What a great battery that smoke detector utilized.
This has been happening on west 95th between Broadway and Amsterdam for months. Police, 311, no one can seem to fix it.
I can imagine how annoying that was. At least 3-4 times a year (usually in the sprng and summer time when we keep our windows open) an apartment with a terrace has an alarm that for whatever reason goes off until the people come home to turn it off. They obviously go away on the weekends and it usually starts on a Friday night and keeps going up till Monday when they return. I won’t give out the address, but they are on 80th street and as I said, it seems to happen 3-4 times a year. When you see and confront them of how it bothered the entire neighborhood for days, they shrug their heads showing that they could care less. When you go to their building and tell the doorman, he calls the super who says to say there is nothing he can do. It’s been awhile since it last happened but with the nice weather approaching and our windows to soon be open at night, it’s bound to happen again soon.
How many Upper West Siders does it take to turn off a smoke detector?
Interesting. We had a high pitched buzz happening outside on west 71st Street for about a week – about a month or so ago – mostly in the evening into early morning. Was driving me crazy and never could figure out what it was. In fact, we joked that it was aliens. Anyone else hear it in this vicinity?
whenever stuff like this is updated with something to the effect of “hours after we posted something the police solved it” all it does is indicate that if someone had just gone to the precinct and said something, they wouldn’t have had to suffer – “suffer” – for seven whole days. like, you went through all the effort to put signs with QR codes up but couldn’t be bothered to take advantage of an actual community resource? maybe cops don’t do anything in the neighborhood because they don’t know about them until people complain enough for WSR to write about it. 🙄
We had the same issue last year on West 82 — and same outcome. 4 days, and it turned out to be a ceiling fire alarm whose battery was failing, in an unoccupied apartment!
Ahhh, I’m so glad I came across this story. I originally thought I was experiencing prolonged tinnitus until my husband confirmed he was hearing it too – ha!

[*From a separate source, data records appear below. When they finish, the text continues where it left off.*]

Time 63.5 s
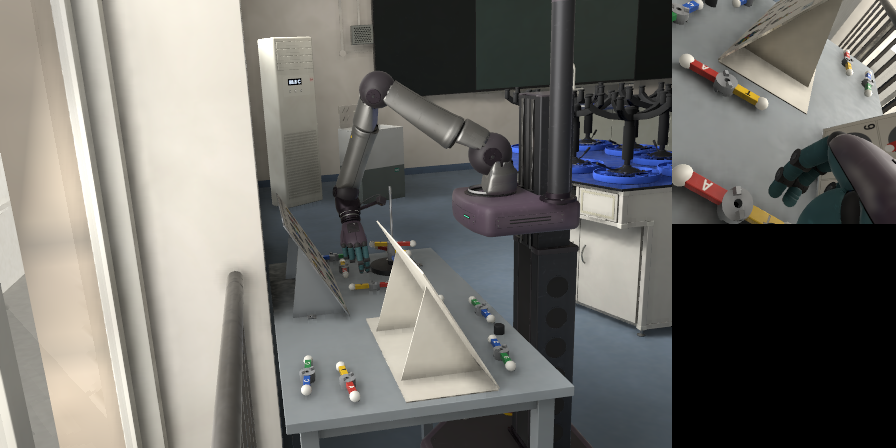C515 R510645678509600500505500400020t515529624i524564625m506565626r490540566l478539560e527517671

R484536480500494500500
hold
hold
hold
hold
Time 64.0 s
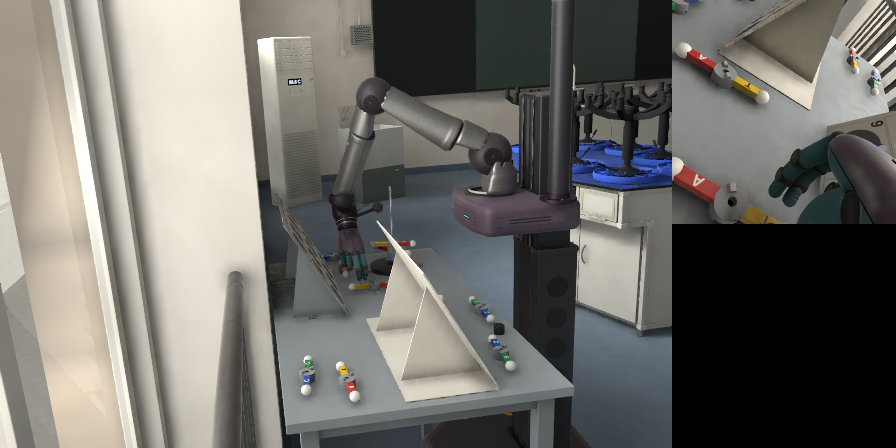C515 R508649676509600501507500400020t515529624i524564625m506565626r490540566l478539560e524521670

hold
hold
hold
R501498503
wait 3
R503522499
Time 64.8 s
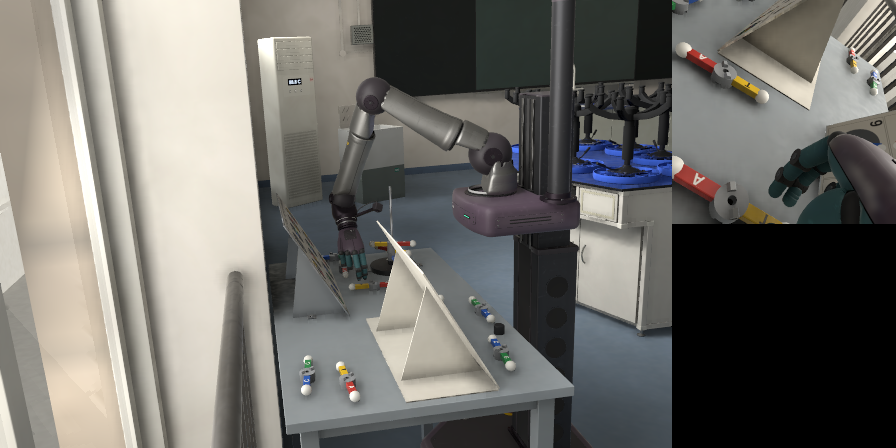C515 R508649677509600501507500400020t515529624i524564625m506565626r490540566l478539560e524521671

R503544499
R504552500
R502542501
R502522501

Huh, I heard something similar this week on 89th between CPW and Columbus. When I saw the headline I assumed it was the same sound. But it must be something separate a few avenues over
I have the same problem on W. 73rd St. and Riverside Drive. This ringing sounds been going on for about 3 to 4 years now. People think it’s ringing in their ears doing it.? Can you send those experts over to 73rd and Riverside Drive and find out where this forever ringing sound is coming from?